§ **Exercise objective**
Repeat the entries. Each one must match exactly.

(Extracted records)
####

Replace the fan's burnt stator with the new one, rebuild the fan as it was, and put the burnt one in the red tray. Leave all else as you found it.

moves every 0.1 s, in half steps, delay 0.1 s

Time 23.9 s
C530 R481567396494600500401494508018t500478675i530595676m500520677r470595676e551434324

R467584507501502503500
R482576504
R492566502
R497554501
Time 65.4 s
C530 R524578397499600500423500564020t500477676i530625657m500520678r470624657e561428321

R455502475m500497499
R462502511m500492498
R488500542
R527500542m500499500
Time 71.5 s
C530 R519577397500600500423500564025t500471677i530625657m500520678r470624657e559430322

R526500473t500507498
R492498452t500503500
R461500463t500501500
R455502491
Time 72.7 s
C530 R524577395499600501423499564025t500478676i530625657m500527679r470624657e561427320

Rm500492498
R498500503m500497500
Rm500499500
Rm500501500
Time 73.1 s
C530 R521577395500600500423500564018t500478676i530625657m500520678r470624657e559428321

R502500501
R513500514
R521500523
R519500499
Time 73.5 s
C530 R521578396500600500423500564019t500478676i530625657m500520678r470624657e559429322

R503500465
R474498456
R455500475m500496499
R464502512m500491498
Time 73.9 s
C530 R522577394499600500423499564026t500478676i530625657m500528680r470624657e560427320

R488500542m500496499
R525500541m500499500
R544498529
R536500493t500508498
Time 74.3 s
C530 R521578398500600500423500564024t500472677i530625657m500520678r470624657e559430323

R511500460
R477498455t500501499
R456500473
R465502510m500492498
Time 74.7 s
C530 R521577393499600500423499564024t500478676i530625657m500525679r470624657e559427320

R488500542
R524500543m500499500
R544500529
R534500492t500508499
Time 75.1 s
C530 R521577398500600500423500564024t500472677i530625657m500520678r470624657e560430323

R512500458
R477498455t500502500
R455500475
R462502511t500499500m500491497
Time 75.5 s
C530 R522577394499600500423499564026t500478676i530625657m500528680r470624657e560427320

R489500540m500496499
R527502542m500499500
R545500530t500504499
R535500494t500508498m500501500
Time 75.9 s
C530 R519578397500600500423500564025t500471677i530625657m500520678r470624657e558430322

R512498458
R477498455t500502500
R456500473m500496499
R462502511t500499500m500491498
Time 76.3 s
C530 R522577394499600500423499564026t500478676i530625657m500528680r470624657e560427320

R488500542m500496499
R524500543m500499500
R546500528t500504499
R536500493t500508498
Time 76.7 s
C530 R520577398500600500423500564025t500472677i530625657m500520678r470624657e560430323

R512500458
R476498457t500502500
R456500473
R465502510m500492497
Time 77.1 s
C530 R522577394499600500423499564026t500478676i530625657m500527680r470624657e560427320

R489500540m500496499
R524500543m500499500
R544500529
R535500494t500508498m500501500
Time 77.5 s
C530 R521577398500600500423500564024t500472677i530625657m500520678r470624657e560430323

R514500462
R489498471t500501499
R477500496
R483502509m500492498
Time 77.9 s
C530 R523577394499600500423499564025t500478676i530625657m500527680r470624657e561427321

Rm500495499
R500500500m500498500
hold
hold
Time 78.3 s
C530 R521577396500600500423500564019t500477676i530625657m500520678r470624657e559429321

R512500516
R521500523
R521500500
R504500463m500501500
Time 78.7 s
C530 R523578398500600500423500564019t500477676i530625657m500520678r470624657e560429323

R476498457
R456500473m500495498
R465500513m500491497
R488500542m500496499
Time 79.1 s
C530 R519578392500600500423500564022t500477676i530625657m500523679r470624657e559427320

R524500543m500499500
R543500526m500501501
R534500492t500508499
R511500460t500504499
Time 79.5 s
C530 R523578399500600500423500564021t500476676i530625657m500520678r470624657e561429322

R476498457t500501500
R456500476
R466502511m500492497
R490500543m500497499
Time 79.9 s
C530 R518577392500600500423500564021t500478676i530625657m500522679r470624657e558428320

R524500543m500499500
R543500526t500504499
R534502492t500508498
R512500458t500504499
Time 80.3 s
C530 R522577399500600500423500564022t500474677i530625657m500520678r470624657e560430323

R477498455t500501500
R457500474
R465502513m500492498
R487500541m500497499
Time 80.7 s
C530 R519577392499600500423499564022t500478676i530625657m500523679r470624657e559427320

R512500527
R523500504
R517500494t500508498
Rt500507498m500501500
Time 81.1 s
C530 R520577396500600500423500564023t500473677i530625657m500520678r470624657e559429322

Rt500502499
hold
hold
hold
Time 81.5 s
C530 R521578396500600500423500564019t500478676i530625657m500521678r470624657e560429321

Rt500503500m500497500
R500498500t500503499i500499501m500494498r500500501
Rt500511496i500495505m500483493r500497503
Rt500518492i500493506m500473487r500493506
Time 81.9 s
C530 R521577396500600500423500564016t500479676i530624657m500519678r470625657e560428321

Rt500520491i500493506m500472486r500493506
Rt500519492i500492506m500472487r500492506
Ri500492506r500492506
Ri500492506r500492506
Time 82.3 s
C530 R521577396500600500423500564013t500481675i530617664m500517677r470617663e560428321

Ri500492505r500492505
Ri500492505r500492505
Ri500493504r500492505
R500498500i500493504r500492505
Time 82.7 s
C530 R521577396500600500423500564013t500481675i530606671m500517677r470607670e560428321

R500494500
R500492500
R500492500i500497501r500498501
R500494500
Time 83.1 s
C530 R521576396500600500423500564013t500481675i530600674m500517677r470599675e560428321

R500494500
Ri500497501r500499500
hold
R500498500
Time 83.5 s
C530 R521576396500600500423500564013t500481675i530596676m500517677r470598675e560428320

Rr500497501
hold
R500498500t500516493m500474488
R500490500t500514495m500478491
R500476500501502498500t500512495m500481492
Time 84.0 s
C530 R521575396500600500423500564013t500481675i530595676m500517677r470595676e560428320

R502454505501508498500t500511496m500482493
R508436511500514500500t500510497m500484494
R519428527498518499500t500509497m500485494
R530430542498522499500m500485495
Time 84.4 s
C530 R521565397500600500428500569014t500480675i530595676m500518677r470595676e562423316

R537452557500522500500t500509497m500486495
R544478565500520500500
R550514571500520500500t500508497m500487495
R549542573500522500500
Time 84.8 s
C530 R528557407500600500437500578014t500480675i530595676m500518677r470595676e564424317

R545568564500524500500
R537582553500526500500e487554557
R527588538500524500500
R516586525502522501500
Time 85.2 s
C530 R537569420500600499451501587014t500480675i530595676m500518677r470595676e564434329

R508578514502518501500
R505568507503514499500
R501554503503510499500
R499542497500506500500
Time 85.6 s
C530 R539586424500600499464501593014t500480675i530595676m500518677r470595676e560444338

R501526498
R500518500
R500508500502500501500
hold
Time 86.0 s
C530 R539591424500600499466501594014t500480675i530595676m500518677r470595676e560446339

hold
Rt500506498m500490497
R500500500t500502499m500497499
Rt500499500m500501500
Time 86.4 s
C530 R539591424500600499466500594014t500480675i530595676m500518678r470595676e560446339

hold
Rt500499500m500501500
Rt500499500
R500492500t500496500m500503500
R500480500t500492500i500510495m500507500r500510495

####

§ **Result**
Replace the fan's burnt stator with the new one, rebuild the fan as it was, and put the burnt one in the red tray. Leave all else as you found it.

moves every 0.1 s, in half steps, delay 0.1 s

Time 23.9 s
C530 R481567396494600500401494508018t500478675i530595676m500520677r470595676e551434324

R467584507501502503500
R482576504
R492566502
R497554501
Time 65.4 s
C530 R524578397499600500423500564020t500477676i530625657m500520678r470624657e561428321

R455502475m500497499
R462502511m500492498
R488500542
R527500542m500499500
Time 71.5 s
C530 R519577397500600500423500564025t500471677i530625657m500520678r470624657e559430322

R526500473t500507498
R492498452t500503500
R461500463t500501500
R455502491
Time 72.7 s
C530 R524577395499600501423499564025t500478676i530625657m500527679r470624657e561427320

Rm500492498
R498500503m500497500
Rm500499500
Rm500501500
Time 73.1 s
C530 R521577395500600500423500564018t500478676i530625657m500520678r470624657e559428321

R502500501
R513500514
R521500523
R519500499
Time 73.5 s
C530 R521578396500600500423500564019t500478676i530625657m500520678r470624657e559429322

R503500465
R474498456
R455500475m500496499
R464502512m500491498
Time 73.9 s
C530 R522577394499600500423499564026t500478676i530625657m500528680r470624657e560427320

R488500542m500496499
R525500541m500499500
R544498529
R536500493t500508498
Time 74.3 s
C530 R521578398500600500423500564024t500472677i530625657m500520678r470624657e559430323

R511500460
R477498455t500501499
R456500473
R465502510m500492498
Time 74.7 s
C530 R521577393499600500423499564024t500478676i530625657m500525679r470624657e559427320

R488500542
R524500543m500499500
R544500529
R534500492t500508499
Time 75.1 s
C530 R521577398500600500423500564024t500472677i530625657m500520678r470624657e560430323

R512500458
R477498455t500502500
R455500475
R462502511t500499500m500491497
Time 75.5 s
C530 R522577394499600500423499564026t500478676i530625657m500528680r470624657e560427320

R489500540m500496499
R527502542m500499500
R545500530t500504499
R535500494t500508498m500501500
Time 75.9 s
C530 R519578397500600500423500564025t500471677i530625657m500520678r470624657e558430322

R512498458
R477498455t500502500
R456500473m500496499
R462502511t500499500m500491498
Time 76.3 s
C530 R522577394499600500423499564026t500478676i530625657m500528680r470624657e560427320

R488500542m500496499
R524500543m500499500
R546500528t500504499
R536500493t500508498
Time 76.7 s
C530 R520577398500600500423500564025t500472677i530625657m500520678r470624657e560430323

R512500458
R476498457t500502500
R456500473
R465502510m500492497
Time 77.1 s
C530 R522577394499600500423499564026t500478676i530625657m500527680r470624657e560427320

R489500540m500496499
R524500543m500499500
R544500529
R535500494t500508498m500501500
Time 77.5 s
C530 R521577398500600500423500564024t500472677i530625657m500520678r470624657e560430323

R514500462
R489498471t500501499
R477500496
R483502509m500492498
Time 77.9 s
C530 R523577394499600500423499564025t500478676i530625657m500527680r470624657e561427321

Rm500495499
R500500500m500498500
hold
hold
Time 78.3 s
C530 R521577396500600500423500564019t500477676i530625657m500520678r470624657e559429321

R512500516
R521500523
R521500500
R504500463m500501500
Time 78.7 s
C530 R523578398500600500423500564019t500477676i530625657m500520678r470624657e560429323

R476498457
R456500473m500495498
R465500513m500491497
R488500542m500496499
Time 79.1 s
C530 R519578392500600500423500564022t500477676i530625657m500523679r470624657e559427320

R524500543m500499500
R543500526m500501501
R534500492t500508499
R511500460t500504499
Time 79.5 s
C530 R523578399500600500423500564021t500476676i530625657m500520678r470624657e561429322

R476498457t500501500
R456500476
R466502511m500492497
R490500543m500497499
Time 79.9 s
C530 R518577392500600500423500564021t500478676i530625657m500522679r470624657e558428320

R524500543m500499500
R543500526t500504499
R534502492t500508498
R512500458t500504499
Time 80.3 s
C530 R522577399500600500423500564022t500474677i530625657m500520678r470624657e560430323

R477498455t500501500
R457500474
R465502513m500492498
R487500541m500497499
Time 80.7 s
C530 R519577392499600500423499564022t500478676i530625657m500523679r470624657e559427320

R512500527
R523500504
R517500494t500508498
Rt500507498m500501500
Time 81.1 s
C530 R520577396500600500423500564023t500473677i530625657m500520678r470624657e559429322

Rt500502499
hold
hold
hold
Time 81.5 s
C530 R521578396500600500423500564019t500478676i530625657m500521678r470624657e560429321

Rt500503500m500497500
R500498500t500503499i500499501m500494498r500500501
Rt500511496i500495505m500483493r500497503
Rt500518492i500493506m500473487r500493506
Time 81.9 s
C530 R521577396500600500423500564016t500479676i530624657m500519678r470625657e560428321

Rt500520491i500493506m500472486r500493506
Rt500519492i500492506m500472487r500492506
Ri500492506r500492506
Ri500492506r500492506
Time 82.3 s
C530 R521577396500600500423500564013t500481675i530617664m500517677r470617663e560428321

Ri500492505r500492505
Ri500492505r500492505
Ri500493504r500492505
R500498500i500493504r500492505
Time 82.7 s
C530 R521577396500600500423500564013t500481675i530606671m500517677r470607670e560428321

R500494500
R500492500
R500492500i500497501r500498501
R500494500
Time 83.1 s
C530 R521576396500600500423500564013t500481675i530600674m500517677r470599675e560428321

R500494500
Ri500497501r500499500
hold
R500498500
Time 83.5 s
C530 R521576396500600500423500564013t500481675i530596676m500517677r470598675e560428320

Rr500497501
hold
R500498500t500516493m500474488
R500490500t500514495m500478491
R500476500501502498500t500512495m500481492
Time 84.0 s
C530 R521575396500600500423500564013t500481675i530595676m500517677r470595676e560428320

R502454505501508498500t500511496m500482493
R508436511500514500500t500510497m500484494
R519428527498518499500t500509497m500485494
R530430542498522499500m500485495
Time 84.4 s
C530 R521565397500600500428500569014t500480675i530595676m500518677r470595676e562423316

R537452557500522500500t500509497m500486495
R544478565500520500500
R550514571500520500500t500508497m500487495
R549542573500522500500
Time 84.8 s
C530 R528557407500600500437500578014t500480675i530595676m500518677r470595676e564424317

R545568564500524500500
R537582553500526500500e487554557
R527588538500524500500
R516586525502522501500
Time 85.2 s
C530 R537569420500600499451501587014t500480675i530595676m500518677r470595676e564434329

R508578514502518501500
R505568507503514499500
R501554503503510499500
R499542497500506500500
Time 85.6 s
C530 R539586424500600499464501593014t500480675i530595676m500518677r470595676e560444338

R501526498
R500518500
R500508500502500501500
hold
Time 86.0 s
C530 R539591424500600499466501594014t500480675i530595676m500518677r470595676e560446339

hold
Rt500506498m500490497
R500500500t500502499m500497499
Rt500499500m500501500
Time 86.4 s
C530 R539591424500600499466500594014t500480675i530595676m500518678r470595676e560446339

hold
Rt500499500m500501500
Rt500499500
R500492500t500496500m500503500
R500480500t500492500i500510495m500507500r500510495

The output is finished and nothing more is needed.